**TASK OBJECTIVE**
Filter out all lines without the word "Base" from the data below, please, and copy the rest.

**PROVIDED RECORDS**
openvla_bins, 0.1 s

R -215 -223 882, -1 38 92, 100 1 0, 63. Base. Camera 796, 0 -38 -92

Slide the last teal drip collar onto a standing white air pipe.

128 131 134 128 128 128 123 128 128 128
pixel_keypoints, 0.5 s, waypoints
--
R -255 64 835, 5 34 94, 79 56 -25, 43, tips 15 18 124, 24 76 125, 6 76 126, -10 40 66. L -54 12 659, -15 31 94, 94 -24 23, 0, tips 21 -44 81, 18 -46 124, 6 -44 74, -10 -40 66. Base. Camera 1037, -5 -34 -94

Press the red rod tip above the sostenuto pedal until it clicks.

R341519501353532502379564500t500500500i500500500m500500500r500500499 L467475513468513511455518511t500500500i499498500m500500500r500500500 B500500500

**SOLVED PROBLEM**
R -215 -223 882, -1 38 92, 100 1 0, 63. Base. Camera 796, 0 -38 -92
R -255 64 835, 5 34 94, 79 56 -25, 43, tips 15 18 124, 24 76 125, 6 76 126, -10 40 66. L -54 12 659, -15 31 94, 94 -24 23, 0, tips 21 -44 81, 18 -46 124, 6 -44 74, -10 -40 66. Base. Camera 1037, -5 -34 -94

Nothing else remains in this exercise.